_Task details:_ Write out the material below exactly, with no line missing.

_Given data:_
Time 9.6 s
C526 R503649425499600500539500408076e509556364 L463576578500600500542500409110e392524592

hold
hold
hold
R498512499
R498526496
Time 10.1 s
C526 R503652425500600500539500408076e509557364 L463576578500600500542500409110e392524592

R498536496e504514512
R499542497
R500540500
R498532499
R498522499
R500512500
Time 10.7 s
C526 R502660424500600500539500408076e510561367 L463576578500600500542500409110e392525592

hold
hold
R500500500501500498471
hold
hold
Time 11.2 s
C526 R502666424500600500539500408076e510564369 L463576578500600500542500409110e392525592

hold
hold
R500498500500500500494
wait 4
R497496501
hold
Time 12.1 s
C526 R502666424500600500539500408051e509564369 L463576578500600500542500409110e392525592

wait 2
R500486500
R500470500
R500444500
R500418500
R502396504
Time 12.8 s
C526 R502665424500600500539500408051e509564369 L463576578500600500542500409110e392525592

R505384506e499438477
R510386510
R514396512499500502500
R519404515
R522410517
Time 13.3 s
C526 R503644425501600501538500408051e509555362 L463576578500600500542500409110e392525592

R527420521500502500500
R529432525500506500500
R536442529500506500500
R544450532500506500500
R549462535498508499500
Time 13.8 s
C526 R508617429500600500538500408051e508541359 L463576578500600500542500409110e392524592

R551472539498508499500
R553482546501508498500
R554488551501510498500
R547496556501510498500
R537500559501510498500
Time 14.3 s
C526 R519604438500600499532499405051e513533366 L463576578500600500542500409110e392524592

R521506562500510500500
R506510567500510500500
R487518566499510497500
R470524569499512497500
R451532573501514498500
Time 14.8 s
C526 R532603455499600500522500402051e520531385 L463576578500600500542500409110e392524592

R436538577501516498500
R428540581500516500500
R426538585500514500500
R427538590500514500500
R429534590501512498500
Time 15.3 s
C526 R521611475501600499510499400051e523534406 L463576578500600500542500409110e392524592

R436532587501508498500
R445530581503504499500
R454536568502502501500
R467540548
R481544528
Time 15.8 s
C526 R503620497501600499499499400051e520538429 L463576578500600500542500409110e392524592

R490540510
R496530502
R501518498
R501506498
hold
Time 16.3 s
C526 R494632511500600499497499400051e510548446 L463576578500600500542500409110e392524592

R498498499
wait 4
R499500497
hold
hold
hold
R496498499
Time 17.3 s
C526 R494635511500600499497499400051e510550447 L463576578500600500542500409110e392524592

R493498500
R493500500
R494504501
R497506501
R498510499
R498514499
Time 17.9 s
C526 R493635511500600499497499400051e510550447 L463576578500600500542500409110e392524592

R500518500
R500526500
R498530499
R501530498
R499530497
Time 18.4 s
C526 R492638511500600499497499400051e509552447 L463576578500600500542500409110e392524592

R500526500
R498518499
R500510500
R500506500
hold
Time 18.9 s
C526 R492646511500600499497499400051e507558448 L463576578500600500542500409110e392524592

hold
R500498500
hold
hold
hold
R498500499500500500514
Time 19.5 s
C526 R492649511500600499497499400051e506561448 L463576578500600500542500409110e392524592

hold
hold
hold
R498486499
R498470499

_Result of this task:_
Time 9.6 s
C526 R503649425499600500539500408076e509556364 L463576578500600500542500409110e392524592

hold
hold
hold
R498512499
R498526496
Time 10.1 s
C526 R503652425500600500539500408076e509557364 L463576578500600500542500409110e392524592

R498536496e504514512
R499542497
R500540500
R498532499
R498522499
R500512500
Time 10.7 s
C526 R502660424500600500539500408076e510561367 L463576578500600500542500409110e392525592

hold
hold
R500500500501500498471
hold
hold
Time 11.2 s
C526 R502666424500600500539500408076e510564369 L463576578500600500542500409110e392525592

hold
hold
R500498500500500500494
wait 4
R497496501
hold
Time 12.1 s
C526 R502666424500600500539500408051e509564369 L463576578500600500542500409110e392525592

wait 2
R500486500
R500470500
R500444500
R500418500
R502396504
Time 12.8 s
C526 R502665424500600500539500408051e509564369 L463576578500600500542500409110e392525592

R505384506e499438477
R510386510
R514396512499500502500
R519404515
R522410517
Time 13.3 s
C526 R503644425501600501538500408051e509555362 L463576578500600500542500409110e392525592

R527420521500502500500
R529432525500506500500
R536442529500506500500
R544450532500506500500
R549462535498508499500
Time 13.8 s
C526 R508617429500600500538500408051e508541359 L463576578500600500542500409110e392524592

R551472539498508499500
R553482546501508498500
R554488551501510498500
R547496556501510498500
R537500559501510498500
Time 14.3 s
C526 R519604438500600499532499405051e513533366 L463576578500600500542500409110e392524592

R521506562500510500500
R506510567500510500500
R487518566499510497500
R470524569499512497500
R451532573501514498500
Time 14.8 s
C526 R532603455499600500522500402051e520531385 L463576578500600500542500409110e392524592

R436538577501516498500
R428540581500516500500
R426538585500514500500
R427538590500514500500
R429534590501512498500
Time 15.3 s
C526 R521611475501600499510499400051e523534406 L463576578500600500542500409110e392524592

R436532587501508498500
R445530581503504499500
R454536568502502501500
R467540548
R481544528
Time 15.8 s
C526 R503620497501600499499499400051e520538429 L463576578500600500542500409110e392524592

R490540510
R496530502
R501518498
R501506498
hold
Time 16.3 s
C526 R494632511500600499497499400051e510548446 L463576578500600500542500409110e392524592

R498498499
wait 4
R499500497
hold
hold
hold
R496498499
Time 17.3 s
C526 R494635511500600499497499400051e510550447 L463576578500600500542500409110e392524592

R493498500
R493500500
R494504501
R497506501
R498510499
R498514499
Time 17.9 s
C526 R493635511500600499497499400051e510550447 L463576578500600500542500409110e392524592

R500518500
R500526500
R498530499
R501530498
R499530497
Time 18.4 s
C526 R492638511500600499497499400051e509552447 L463576578500600500542500409110e392524592

R500526500
R498518499
R500510500
R500506500
hold
Time 18.9 s
C526 R492646511500600499497499400051e507558448 L463576578500600500542500409110e392524592

hold
R500498500
hold
hold
hold
R498500499500500500514
Time 19.5 s
C526 R492649511500600499497499400051e506561448 L463576578500600500542500409110e392524592

hold
hold
hold
R498486499
R498470499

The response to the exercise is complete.